C++ is notoriously tricky, and yet its templating system has several really good ways of reducing this complexity.

For example, a library can expose its types as a generic class with no members or methods that maps class names to actual classes at compile time in an intuitive way.

End-users can write code like this:

using some = some_library<std::vector<int>>;

auto appender = some::appender();

and never have to know that some_library<std::vector<int>>:::appender expands to some C++ monstrosity that is literally hundreds of characters in length!

(Well… unless they make some compile-time mistake, perhaps tiny, when often they will see the actual type in its entire glory, over and over again, but supposedly the language is getting better at that, and tooling can staunch the bleeding.)

Typing and I

Over a considerable period, I started with C(*), moved to C++ later, then Java, and then back to C++, but then out of the blue Python, for years completely untyped, grew from being an occasional scripting language to pretty well all my code this year so far.
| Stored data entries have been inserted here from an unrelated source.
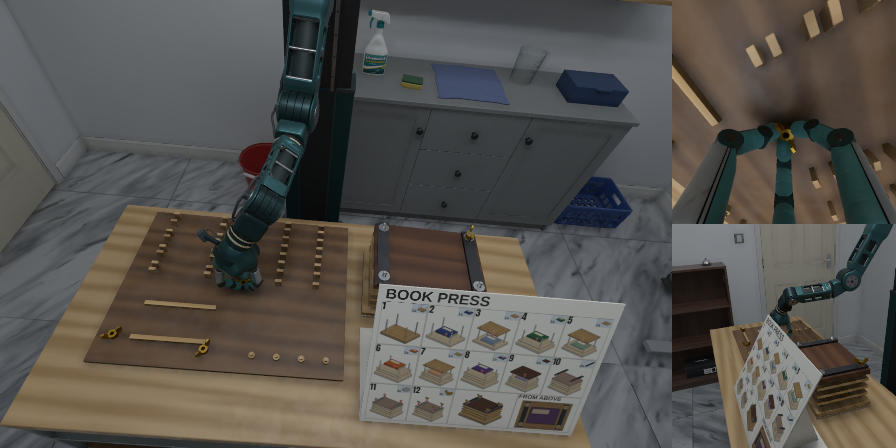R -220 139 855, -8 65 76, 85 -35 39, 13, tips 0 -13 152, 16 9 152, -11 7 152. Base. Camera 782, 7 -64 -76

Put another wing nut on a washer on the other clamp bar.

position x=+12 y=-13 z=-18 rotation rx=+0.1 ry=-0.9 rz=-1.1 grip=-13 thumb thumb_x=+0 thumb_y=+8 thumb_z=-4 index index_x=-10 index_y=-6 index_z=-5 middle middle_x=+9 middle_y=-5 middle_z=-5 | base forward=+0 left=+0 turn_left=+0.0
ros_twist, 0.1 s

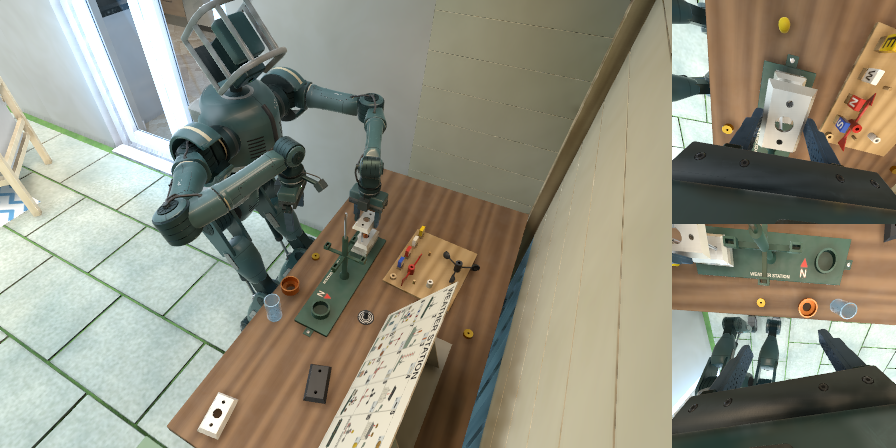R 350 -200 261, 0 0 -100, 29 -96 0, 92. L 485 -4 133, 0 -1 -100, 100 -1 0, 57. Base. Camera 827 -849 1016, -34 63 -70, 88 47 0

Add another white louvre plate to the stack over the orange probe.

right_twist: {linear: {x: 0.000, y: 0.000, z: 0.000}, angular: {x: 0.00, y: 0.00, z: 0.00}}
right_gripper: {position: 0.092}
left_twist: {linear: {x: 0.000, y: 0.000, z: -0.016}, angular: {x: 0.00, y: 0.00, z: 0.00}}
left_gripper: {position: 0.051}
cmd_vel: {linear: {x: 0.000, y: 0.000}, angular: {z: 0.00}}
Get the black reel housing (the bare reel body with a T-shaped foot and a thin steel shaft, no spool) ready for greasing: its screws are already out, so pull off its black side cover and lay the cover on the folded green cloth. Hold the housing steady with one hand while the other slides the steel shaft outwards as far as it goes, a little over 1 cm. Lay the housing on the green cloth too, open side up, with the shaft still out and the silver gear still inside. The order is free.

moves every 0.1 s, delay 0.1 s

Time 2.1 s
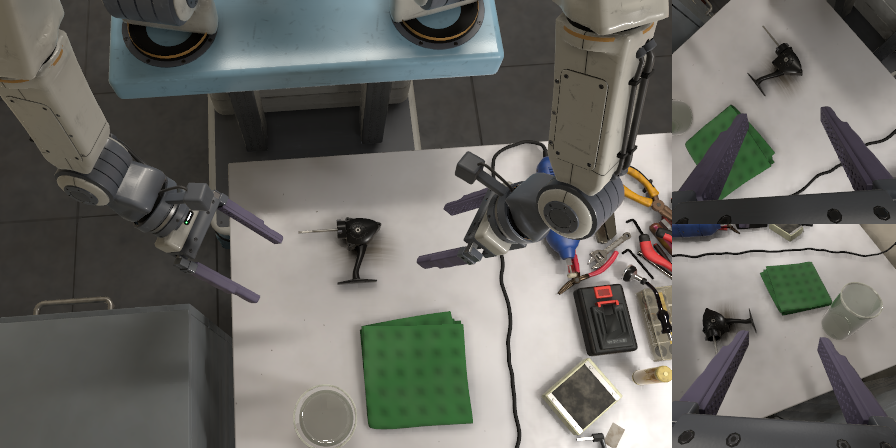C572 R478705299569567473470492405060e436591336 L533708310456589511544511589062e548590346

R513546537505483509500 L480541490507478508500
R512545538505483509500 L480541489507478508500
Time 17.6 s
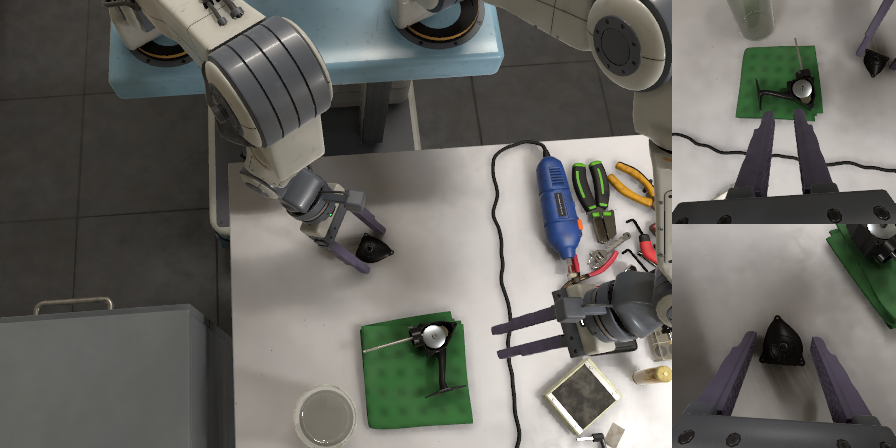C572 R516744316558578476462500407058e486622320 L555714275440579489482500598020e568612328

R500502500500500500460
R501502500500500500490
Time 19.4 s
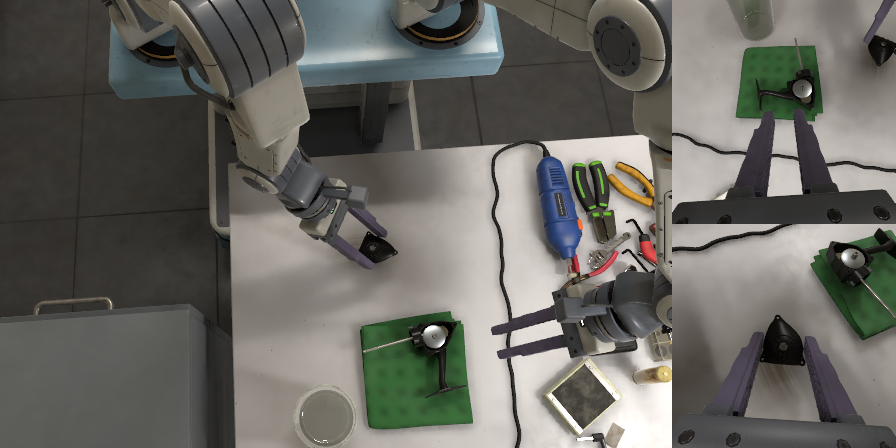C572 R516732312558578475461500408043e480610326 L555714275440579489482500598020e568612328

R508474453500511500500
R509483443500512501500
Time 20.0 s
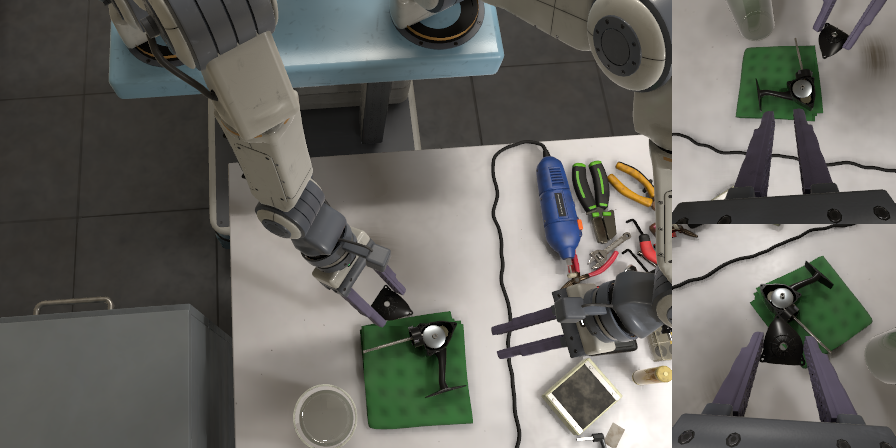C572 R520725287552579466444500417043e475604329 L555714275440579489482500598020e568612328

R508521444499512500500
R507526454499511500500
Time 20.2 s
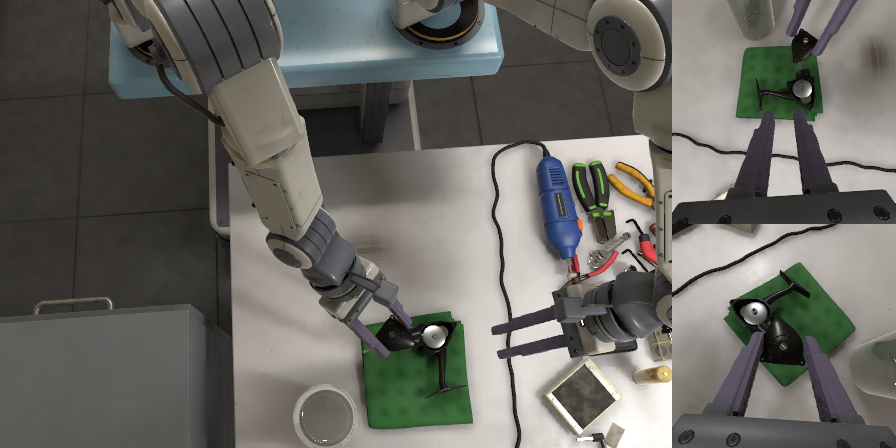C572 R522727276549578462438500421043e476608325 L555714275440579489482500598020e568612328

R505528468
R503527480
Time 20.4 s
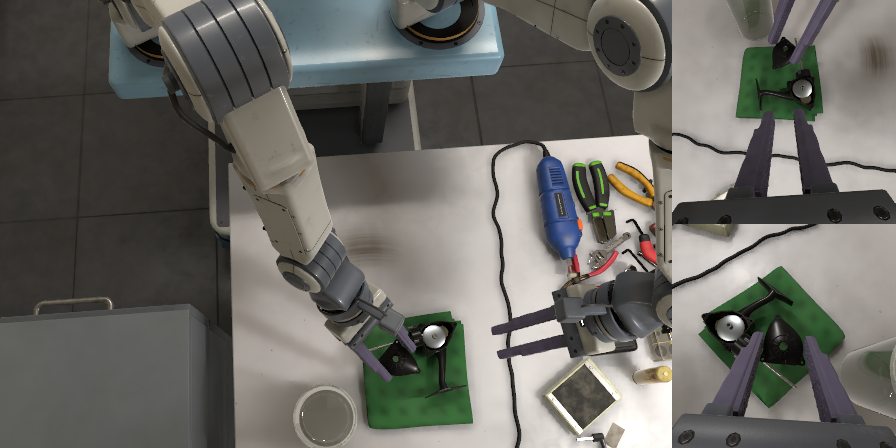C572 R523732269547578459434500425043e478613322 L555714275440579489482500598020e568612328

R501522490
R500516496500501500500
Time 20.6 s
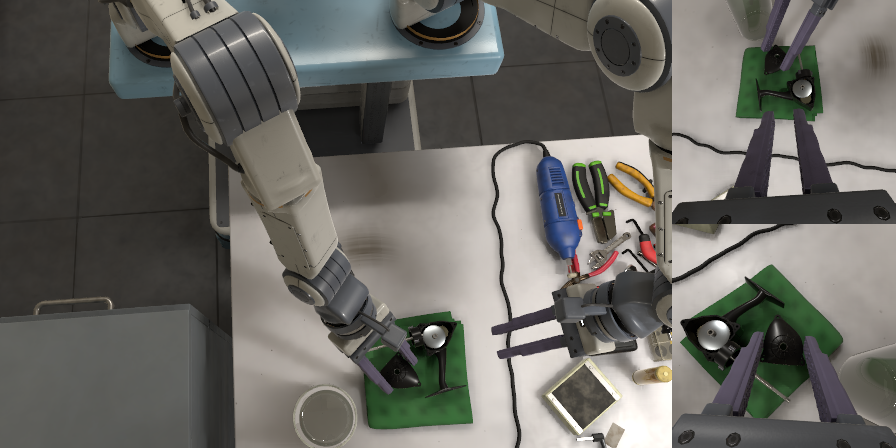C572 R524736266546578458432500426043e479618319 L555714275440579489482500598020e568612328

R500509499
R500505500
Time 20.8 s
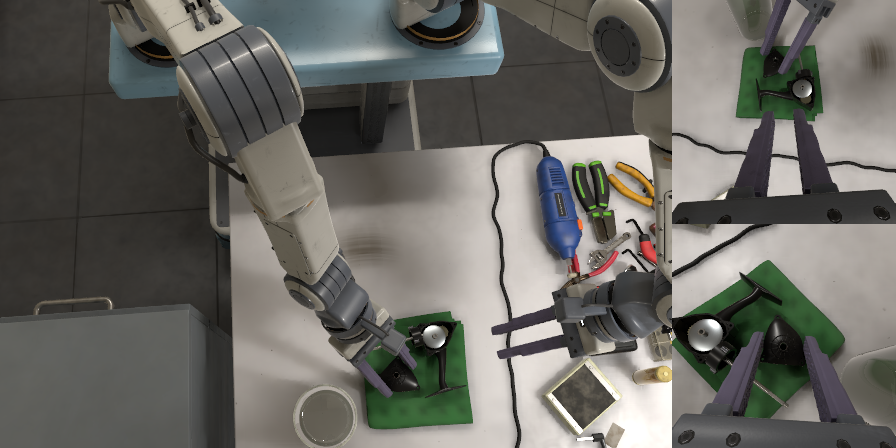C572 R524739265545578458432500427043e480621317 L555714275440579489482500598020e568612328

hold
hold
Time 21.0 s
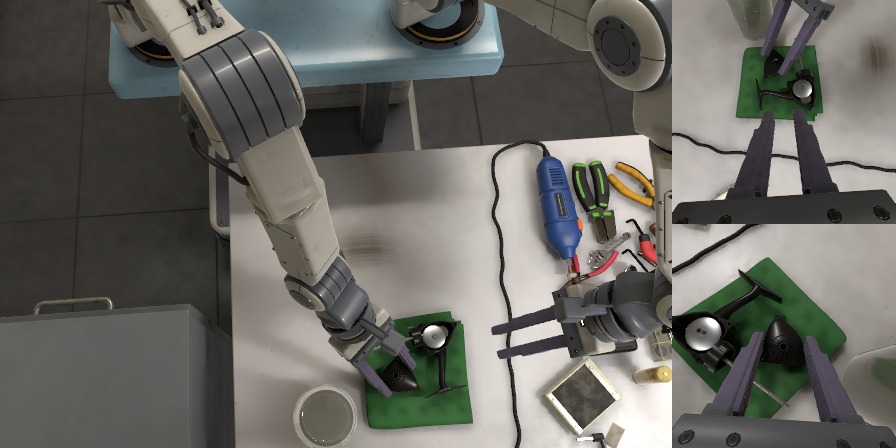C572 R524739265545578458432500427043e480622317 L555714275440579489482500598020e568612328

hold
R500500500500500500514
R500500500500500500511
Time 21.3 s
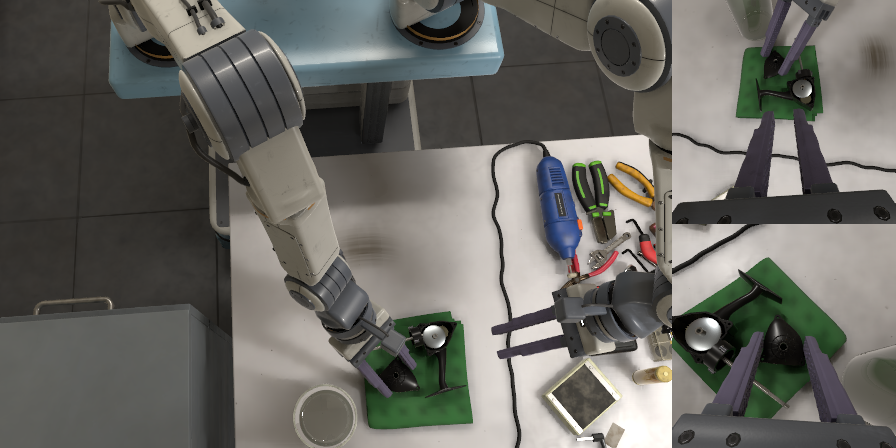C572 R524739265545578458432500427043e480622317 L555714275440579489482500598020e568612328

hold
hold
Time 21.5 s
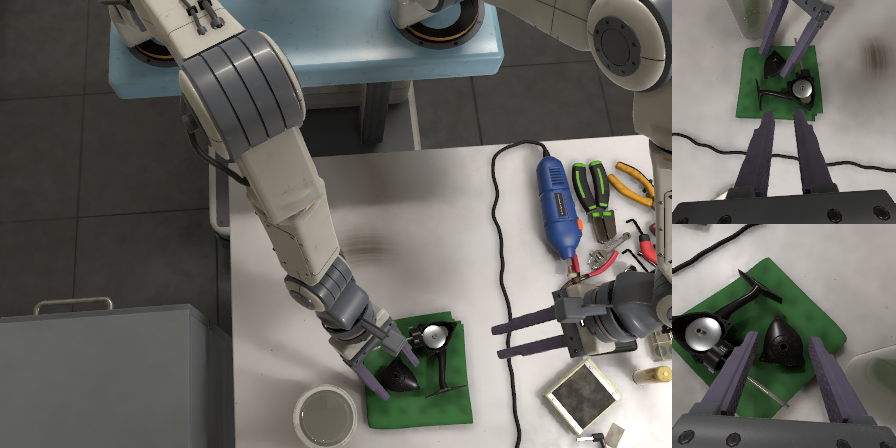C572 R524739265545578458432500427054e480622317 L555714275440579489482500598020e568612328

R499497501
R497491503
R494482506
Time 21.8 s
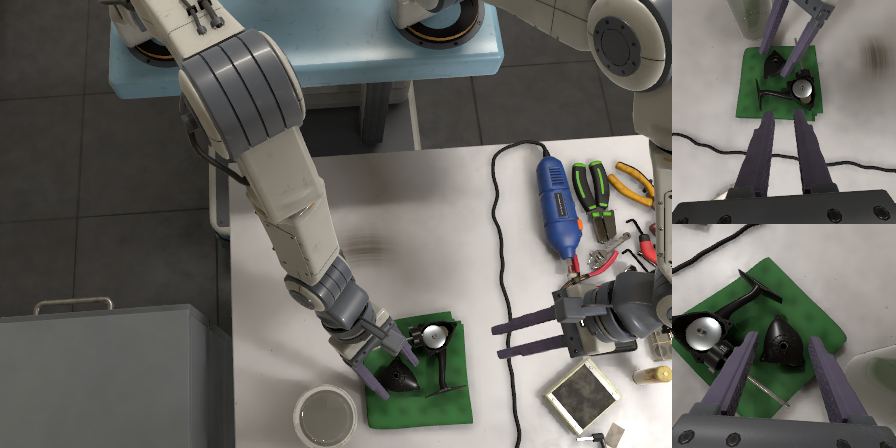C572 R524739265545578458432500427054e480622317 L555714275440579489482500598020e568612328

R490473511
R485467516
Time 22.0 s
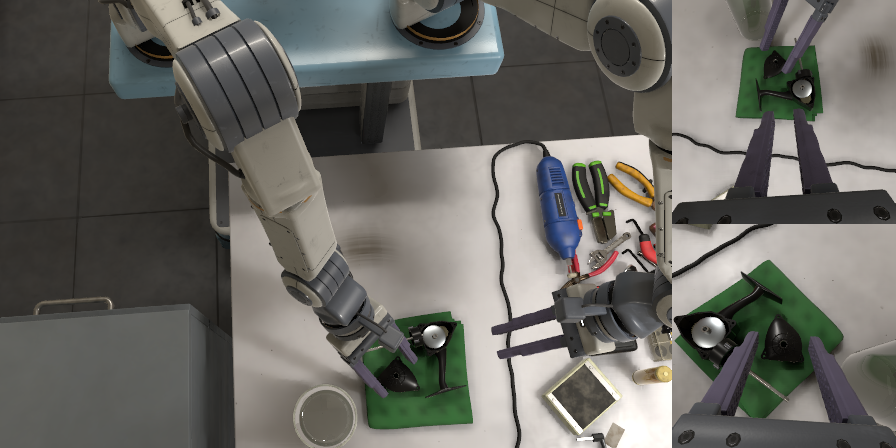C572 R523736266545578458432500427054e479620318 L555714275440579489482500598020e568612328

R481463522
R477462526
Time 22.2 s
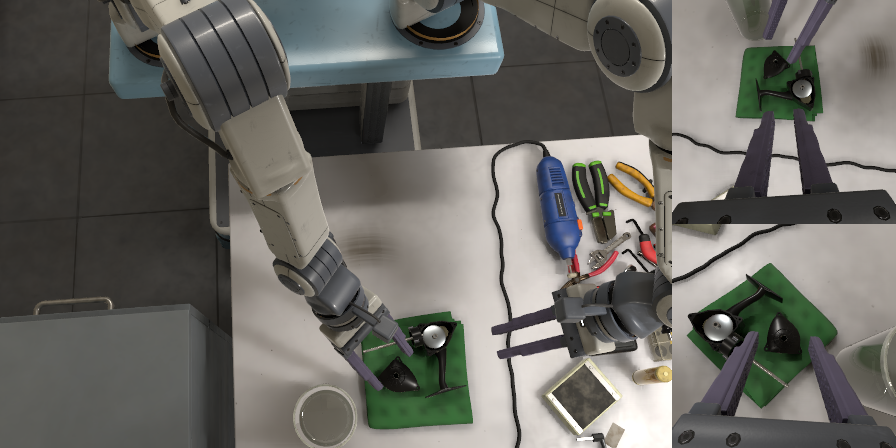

In fact, the big change in my Python in the last year is that I had an opportunity to put typing into a moderate code base, and it was a revelation. Now everything(**) I write in Python is strictly typed.

Coming from strongly-typed languages, I had switched to Python because I was able to get a lot more done with a lot less programming, and almost never was performance an issue, because of numpy and other such libraries, even in doing real-time audio.

However, I started to write even bigger things and then it became hard to understand the code so development velocity would slow. Writing strictly-typed Python has locally slowed my coding down by around 1 part in 8, but has increased the reliability considerably.

My ability to write code that works the first time(***) has spiked, because my ability to correctly reason about the code has improved, because the typing tells me what I need to know, so in the medium-term, my productivity seems to be better, though yes, it’s hard to measure.

So I am reminded me of how C++ kept me safe, and I've been thinking about Rust, but, hmm, your article is making me wonder.

Perhaps I shouldn't be so fast to walk away from all that gooey C++ goodness!

Thanks for a good read.

(* — OK, I really started with calculators, Basic and then APL, so sue me.)

(** — Unit tests are only partly typed, mainly because if you typed your monkeypatching, you would reveal your cheating, but also because it’s a lot of work for really no value at all.)

(*** — I do have a definition for this. I don’t count name or punctuation typos immediately caught, or times I have to satisfy the type system with a bit more information. That aside, “working first time” means new code. and a full unit test that succeeds the first time it is run.)